And here is the fourth occasion (just recently):

• [Co-Respondent]: ‘He [Richard] can be right or scizophrenic.
• [Richard]: ‘There are two main ways the word ‘schizophrenic’ is used. For some examples: ‘schizophrenic: 1. (psychiatry) characteristic of or having schizophrenia; 2 (transf. & fig.) characterised by mutually contradictory or inconsistent elements, attitudes, etc’. (Oxford Dictionary). ‘schizophrenic: 1. of, relating to, or affected with schizophrenia; 2. of, relating to, or characterised by the coexistence of disparate or antagonistic elements’. (American Heritage® Dictionary). ‘schizophrenic: 1. of schizophrenia: relating to or resulting from schizophrenia; 2. offensive term: an offensive term meaning characterised by conflicts and contradictions (insult)’. (Encarta Dictionary). As only a psychiatrist – who, unlike a psychologist, is a medical doctor as well – has the necessary professional qualifications to make a diagnosis of schizophrenia (and who would be able to spell the word correctly) it is reasonable to assume you are referring to the second, the transferred and figurative, usage of the word. As it is you who makes the allegation it behoves you to either substantiate your contention, with referenced text which unambiguously demonstrates mutually contradictory or inconsistent elements and attitudes and/or the coexistence of disparate or antagonistic [opposed, antipathetic] elements and/or is characterised by conflicts and contradictions, or withdraw it unconditionally’.

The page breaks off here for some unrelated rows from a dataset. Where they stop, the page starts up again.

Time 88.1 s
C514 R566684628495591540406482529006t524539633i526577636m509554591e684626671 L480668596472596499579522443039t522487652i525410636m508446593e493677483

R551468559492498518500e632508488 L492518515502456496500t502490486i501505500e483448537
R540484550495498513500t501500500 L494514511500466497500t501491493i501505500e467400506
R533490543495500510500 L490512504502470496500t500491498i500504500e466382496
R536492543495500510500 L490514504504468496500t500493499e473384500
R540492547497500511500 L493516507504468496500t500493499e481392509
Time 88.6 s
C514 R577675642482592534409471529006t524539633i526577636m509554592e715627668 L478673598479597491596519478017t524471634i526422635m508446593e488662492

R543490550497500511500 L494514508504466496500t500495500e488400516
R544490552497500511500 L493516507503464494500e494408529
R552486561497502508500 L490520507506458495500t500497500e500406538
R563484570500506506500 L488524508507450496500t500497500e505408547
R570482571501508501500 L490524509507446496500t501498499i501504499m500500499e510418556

If those four instances, in a period spanning eight years, constitutes a style that is confrontational in your book then all I can say is ‘guilty as charged M’Lud’.

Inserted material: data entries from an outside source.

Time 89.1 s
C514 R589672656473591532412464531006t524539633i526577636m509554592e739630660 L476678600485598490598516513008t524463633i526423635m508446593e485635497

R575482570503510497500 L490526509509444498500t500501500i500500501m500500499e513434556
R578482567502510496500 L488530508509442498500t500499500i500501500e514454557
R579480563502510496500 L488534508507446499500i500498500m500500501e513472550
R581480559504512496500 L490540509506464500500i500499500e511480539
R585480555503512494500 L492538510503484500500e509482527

As for requests for evidence, proofs: am I to take it that, according to you, anyone can say whatever about anything without substantiating it?

RESPONDENT: Do you think that is a sensible way to discuss things?

RICHARD: If asking another to substantiate what they are saying is not a sensible way to discuss things then the word ‘sensible’ may as well be expunged from the lexicon.

RESPONDENT: Or is it that you want to set the other person right, by verbal thrashing.

RICHARD: If asking another to substantiate what they are saying represents verbal thrashing, where you come from, then I am well-pleased not to be there.

September 09 2005

RESPONDENT: [Richard]: ‘6. Peace-on-earth can become apparent to anyone at all irregardless of gender, age or race because the perfection of the infinitude of this spatial and temporal universe is already always here at this place in infinite space ... now at this moment in eternal time’. (www.actualfreedom.com.au/richard/articles/aprecisofactualfreedom.htm). I think the word irregardless should be changed to regardless.

RICHARD: Both words mean the same thing. Vis.:

• ‘irregardless: = regardless [without regard to or consideration of something; despite the consequences, nonetheless]’. (Oxford Dictionary).

December 28 2005

RICHARD: ... when I was first catapulted into an actual freedom from the human condition I was astonished to discover that beauty had disappeared (I had trained as an art teacher and had made a living as a practising artist). Howsoever I was to discover that beauty is but a pale imitation of the purity of the actual. Even so, it was initially disconcerting (to say the least).

RESPONDENT No. 106: If I may interject here? By the time you became actually free you had experienced numerous PCE’s, some of which had come while painting and/or listening to music. If I am not mistaken, you had even produced some of your best work when ‘you’ were absent. Why, then, would it be disconcerting, or even surprising, to find yourself experiencing on a permanent basis something which you had experienced many times before and had actively sought to make permanent?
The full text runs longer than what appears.